Com a prevalência da obesidade, a incidência da doença hepática gorda não alcoólica (NAFLD) na China está a aumentar. A doença hepática gorda não-alcoólica (NAFLD) pode ocorrer através da inflamação do fígado e depois cirrose e cancro do fígado, e entre os carcinomas hepatocelulares primários (HCC), a taxa de crescimento da esteato-hepatite não-alcoólica é rápida.
4.Drinking poluição da água
Nos últimos anos, verificou-se que as algas azuis-esverdeadas que crescem em lagos são plantas fortemente cancerígenas e podem contaminar fontes de água. Doenças parasitárias como a infecção por Toxoplasma gondii podem estimular a proliferação epitelial do canal biliar, o que pode levar ao cancro primário do canal biliar.
Sintomas de cancro do fígado
O início do carcinoma hepatocelular é frequentemente insidioso, e é sobretudo descoberto por acaso durante o acompanhamento de doenças hepáticas ou exame físico e exame ultra-sónico. A fase inicial do cancro hepatocelular é geralmente assintomática ou assintomática, e normalmente quando o cancro hepatocelular é detectado, já se encontra na fase intermédia ou tardia.
Pode não haver sintomas ou sinais na fase inicial do carcinoma hepatocelular, alguns doentes podem sentir perda de apetite, entupimento e fraqueza abdominal superior, e alguns doentes podem ter hepatomegalia ligeira.
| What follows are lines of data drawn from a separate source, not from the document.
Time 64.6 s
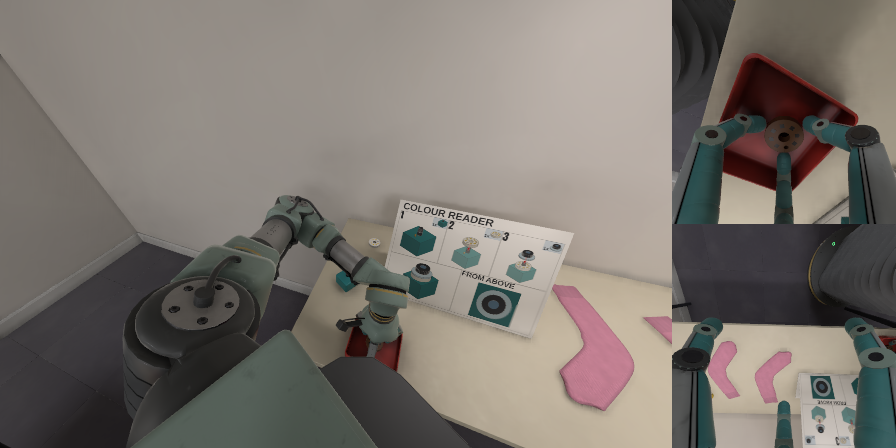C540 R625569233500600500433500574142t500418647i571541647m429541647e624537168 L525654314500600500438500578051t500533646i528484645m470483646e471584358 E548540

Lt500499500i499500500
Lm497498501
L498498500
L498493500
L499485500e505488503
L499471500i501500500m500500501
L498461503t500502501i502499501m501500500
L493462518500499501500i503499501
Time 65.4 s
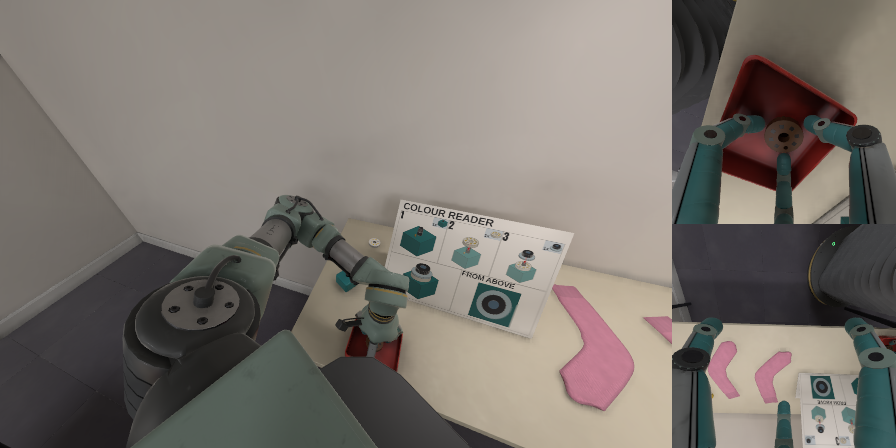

Esta é a razão pela qual o rastreio de rotina é tão importante para a detecção precoce.
Os sintomas de carcinoma hepatocelular nas fases média e tardia incluem.
1. Dor na parte superior direita do abdómen.
2, uma massa palpável ou superfície hepática mais dura e irregular na parte superior do abdómen.
3, perda de apetite, sensação de plenitude, perda de peso.
4. uma sensação de fraqueza ou fadiga.
5. náuseas e vómitos.
6. esplenomegalia, icterícia e ascite.
7. fezes de barro e aprofundamento da cor da urina.
8.Fever e dor na área do fígado, fraqueza e emaciação, etc.
Prevenção do cancro do fígado
Para prevenir o cancro do fígado, precisamos de começar a partir da prática diária.
1. vacinação contra a hepatite B para a prevenir.
2. dieta pobre em gorduras, controlo de peso, evitando a obesidade e o fígado gordo.
3.Reducing consumo de álcool para prevenir a doença do fígado alcoólico.
4. não consumir alimentos com bolor, para evitar a ingestão de aflatoxina.
5.Pay atenção à higiene da água potável e evitar citar a água impura.
6, para doentes com infecção pelo HBV e HCV, recomenda-se a revisão semestral da função hepática, a realização de testes quantitativos do HBV e/ou HCV viral, a medição da metemoglobina, e a realização de ultra-sons hepáticos; os doentes com indicações antivirais devem seguir rigorosamente os conselhos médicos para o tratamento antiviral e não devem descontinuar a medicação casualmente.
7. As directrizes americanas e europeias recomendam que qualquer doente com cirrose hepática seja submetido a ultra-sons hepáticos de 6 em 6 meses para rastrear o cancro do fígado, uma vez que 80% dos doentes com cancro do fígado têm cirrose. Além disso, os doentes com histórico familiar de cancro do fígado, os doentes co-infectados com VIH ou HCV, e as pessoas com fígado gordo devem ser submetidos a testes para detecção de cancro do fígado.